Event Metrics

Last updated: March 25, 2026
Admin Tools

Event Metrics

What is Event Metrics?

The Event Metrics page provides historical analytics and trend analysis for your event-driven architecture. While the Event System Dashboard shows current status and Event Flow shows real-time activity, Event Metrics answers questions like:

  • "Has our error rate been increasing over the past week?"
  • "What time of day do we process the most events?"
  • "Which event types are slowing down?"
  • "How did yesterday's outage affect our metrics?"

When to Use This Page

Performance Analysis: "Are events taking longer to process than last month?"

Capacity Planning: "Do we need to scale up before the holiday season?"

Incident Investigation: "What exactly happened during yesterday's outage?"

Reporting: "Generate a weekly report on system performance"

Trend Spotting: "Are we seeing more failures on weekends?"
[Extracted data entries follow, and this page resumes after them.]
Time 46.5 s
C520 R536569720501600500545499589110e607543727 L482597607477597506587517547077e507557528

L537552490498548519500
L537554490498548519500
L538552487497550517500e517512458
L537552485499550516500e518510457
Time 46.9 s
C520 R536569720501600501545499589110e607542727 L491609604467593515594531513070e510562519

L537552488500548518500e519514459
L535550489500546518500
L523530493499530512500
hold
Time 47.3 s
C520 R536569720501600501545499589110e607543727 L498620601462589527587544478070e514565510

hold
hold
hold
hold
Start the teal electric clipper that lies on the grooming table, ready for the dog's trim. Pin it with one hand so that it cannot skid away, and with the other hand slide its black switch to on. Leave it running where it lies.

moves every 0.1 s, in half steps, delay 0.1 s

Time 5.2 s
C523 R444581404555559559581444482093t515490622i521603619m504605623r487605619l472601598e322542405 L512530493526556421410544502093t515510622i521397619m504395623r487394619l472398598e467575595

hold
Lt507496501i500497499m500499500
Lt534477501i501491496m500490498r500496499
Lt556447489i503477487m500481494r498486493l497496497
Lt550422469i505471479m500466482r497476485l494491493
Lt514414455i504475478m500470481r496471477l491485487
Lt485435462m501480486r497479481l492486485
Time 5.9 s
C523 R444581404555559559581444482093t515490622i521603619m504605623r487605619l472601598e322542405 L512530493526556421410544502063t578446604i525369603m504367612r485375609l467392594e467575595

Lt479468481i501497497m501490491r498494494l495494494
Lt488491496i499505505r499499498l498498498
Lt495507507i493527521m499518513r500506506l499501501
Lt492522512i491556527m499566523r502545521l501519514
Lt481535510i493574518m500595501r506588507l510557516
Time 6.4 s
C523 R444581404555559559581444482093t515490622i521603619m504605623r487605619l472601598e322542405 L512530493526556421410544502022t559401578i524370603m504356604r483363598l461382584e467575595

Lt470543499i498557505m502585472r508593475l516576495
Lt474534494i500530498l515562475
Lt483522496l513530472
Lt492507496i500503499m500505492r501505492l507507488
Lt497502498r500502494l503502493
Understanding the Interface

Time Range Selector

Choose the period to analyze:

RangeBest ForData Points
Last 15mImmediate post-incident15 one-minute points
Last 1hRecent trend check60 one-minute points
Last 6hHalf-day analysis72 five-minute points
Last 24hDaily patterns96 fifteen-minute points
Last 7dWeekly trends84 one-hour points

Tip: Longer ranges show patterns; shorter ranges show details.


Metric Cards Explained

Total Emitted

What it shows: Total number of events created in the selected time range

How to use it:

  • Baseline: Establish normal daily volume (e.g., "We typically emit 50,000 events/day")
  • Spike detection: 3x normal = unusual activity (marketing campaign? attack?)
  • Drop detection: Near zero = system outage

Example analysis:

Monday:    52,000 events  ← Normal
Tuesday:   48,000 events  ← Normal
Wednesday: 12,000 events  ← ⚠️ 75% drop - investigate!
Thursday:  155,000 events ← 🚨 3x spike - what happened?

Total Processed

What it shows: Events that completed successfully

Key metric: Processed / Emitted ratio

  • 100%: Perfect - all events succeeded
  • < 95%: Concerning - many failures
  • < 90%: Critical - investigate immediately

Formula: (Total Processed / Total Emitted) × 100


Total Failed

What it shows: Events that failed to process

Context matters:

  • 5 failures out of 100: 5% error rate (acceptable)
  • 5 failures out of 10: 50% error rate (critical)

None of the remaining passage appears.